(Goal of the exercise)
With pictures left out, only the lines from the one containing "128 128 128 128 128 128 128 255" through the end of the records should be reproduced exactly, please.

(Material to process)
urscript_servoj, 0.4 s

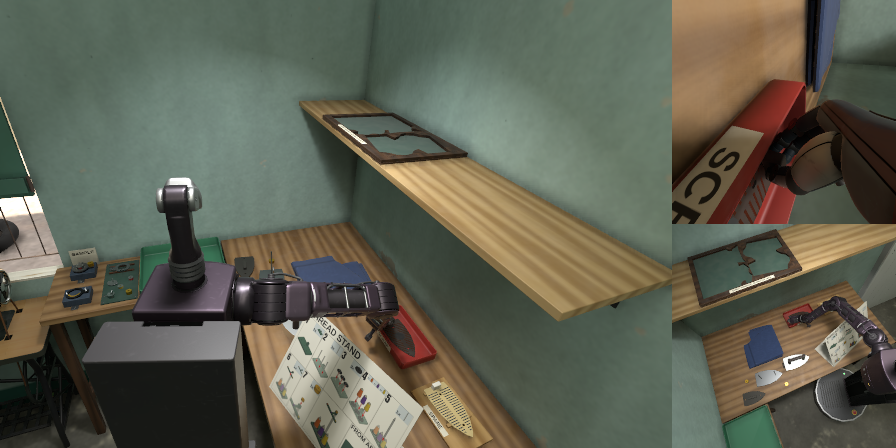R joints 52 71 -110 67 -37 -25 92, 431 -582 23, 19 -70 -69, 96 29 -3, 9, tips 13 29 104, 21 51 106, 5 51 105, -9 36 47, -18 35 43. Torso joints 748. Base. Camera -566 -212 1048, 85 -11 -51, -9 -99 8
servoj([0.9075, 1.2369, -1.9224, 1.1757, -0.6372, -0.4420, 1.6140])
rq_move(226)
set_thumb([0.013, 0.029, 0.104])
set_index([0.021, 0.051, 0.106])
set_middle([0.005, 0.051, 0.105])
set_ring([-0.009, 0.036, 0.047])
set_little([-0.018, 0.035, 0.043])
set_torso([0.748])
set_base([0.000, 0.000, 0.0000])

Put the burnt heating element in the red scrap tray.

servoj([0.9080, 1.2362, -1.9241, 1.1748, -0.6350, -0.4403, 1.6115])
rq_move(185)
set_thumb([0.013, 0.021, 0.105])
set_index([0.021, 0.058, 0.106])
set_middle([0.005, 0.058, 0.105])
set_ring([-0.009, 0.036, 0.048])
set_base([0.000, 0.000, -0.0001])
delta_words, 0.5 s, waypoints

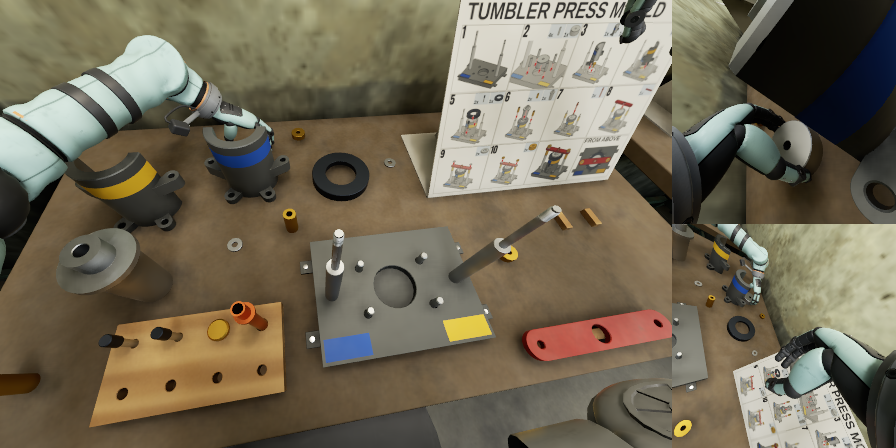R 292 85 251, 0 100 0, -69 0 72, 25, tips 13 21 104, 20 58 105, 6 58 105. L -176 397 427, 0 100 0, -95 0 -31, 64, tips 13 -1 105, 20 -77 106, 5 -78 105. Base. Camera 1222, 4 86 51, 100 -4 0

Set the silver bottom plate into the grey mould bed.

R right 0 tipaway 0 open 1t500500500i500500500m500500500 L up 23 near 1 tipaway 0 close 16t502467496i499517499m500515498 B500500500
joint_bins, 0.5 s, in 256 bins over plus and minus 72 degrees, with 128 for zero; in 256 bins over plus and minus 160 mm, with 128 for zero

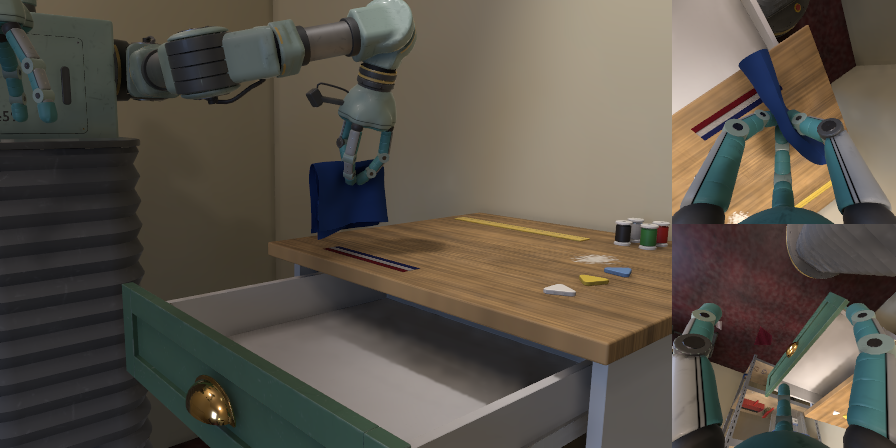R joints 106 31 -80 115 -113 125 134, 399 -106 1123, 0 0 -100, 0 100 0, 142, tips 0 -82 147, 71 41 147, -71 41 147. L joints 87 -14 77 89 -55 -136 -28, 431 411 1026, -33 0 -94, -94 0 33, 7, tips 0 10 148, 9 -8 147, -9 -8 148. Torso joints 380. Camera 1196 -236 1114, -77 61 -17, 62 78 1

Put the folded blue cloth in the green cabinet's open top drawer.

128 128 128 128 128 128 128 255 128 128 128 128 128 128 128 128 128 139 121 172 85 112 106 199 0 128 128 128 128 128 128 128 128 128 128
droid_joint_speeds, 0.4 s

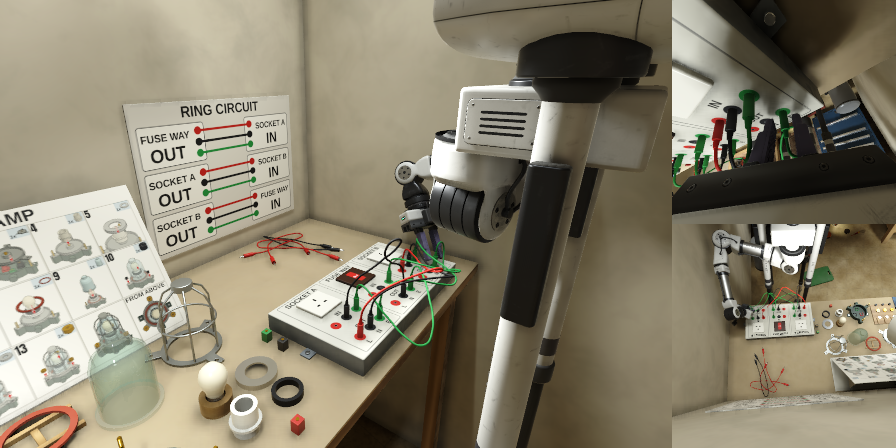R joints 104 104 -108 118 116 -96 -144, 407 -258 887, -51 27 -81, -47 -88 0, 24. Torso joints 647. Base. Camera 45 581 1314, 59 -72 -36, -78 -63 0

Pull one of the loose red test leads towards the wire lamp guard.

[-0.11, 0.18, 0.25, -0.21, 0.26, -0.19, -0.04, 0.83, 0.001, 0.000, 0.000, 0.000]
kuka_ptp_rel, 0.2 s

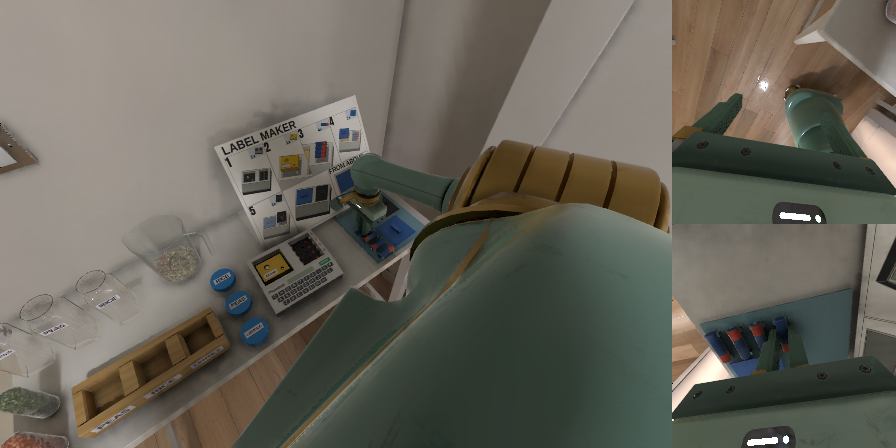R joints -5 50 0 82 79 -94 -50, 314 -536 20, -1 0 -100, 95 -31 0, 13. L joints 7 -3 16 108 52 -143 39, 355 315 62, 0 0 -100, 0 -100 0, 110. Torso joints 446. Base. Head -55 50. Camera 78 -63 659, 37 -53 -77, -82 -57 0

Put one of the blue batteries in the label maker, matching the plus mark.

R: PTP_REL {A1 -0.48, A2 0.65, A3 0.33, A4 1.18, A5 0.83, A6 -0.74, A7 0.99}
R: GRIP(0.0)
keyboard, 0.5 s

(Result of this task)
128 128 128 128 128 128 128 255 128 128 128 128 128 128 128 128 128 139 121 172 85 112 106 199 0 128 128 128 128 128 128 128 128 128 128
droid_joint_speeds, 0.4 s

R joints 104 104 -108 118 116 -96 -144, 407 -258 887, -51 27 -81, -47 -88 0, 24. Torso joints 647. Base. Camera 45 581 1314, 59 -72 -36, -78 -63 0

Pull one of the loose red test leads towards the wire lamp guard.

[-0.11, 0.18, 0.25, -0.21, 0.26, -0.19, -0.04, 0.83, 0.001, 0.000, 0.000, 0.000]
kuka_ptp_rel, 0.2 s

R joints -5 50 0 82 79 -94 -50, 314 -536 20, -1 0 -100, 95 -31 0, 13. L joints 7 -3 16 108 52 -143 39, 355 315 62, 0 0 -100, 0 -100 0, 110. Torso joints 446. Base. Head -55 50. Camera 78 -63 659, 37 -53 -77, -82 -57 0

Put one of the blue batteries in the label maker, matching the plus mark.

R: PTP_REL {A1 -0.48, A2 0.65, A3 0.33, A4 1.18, A5 0.83, A6 -0.74, A7 0.99}
R: GRIP(0.0)
keyboard, 0.5 s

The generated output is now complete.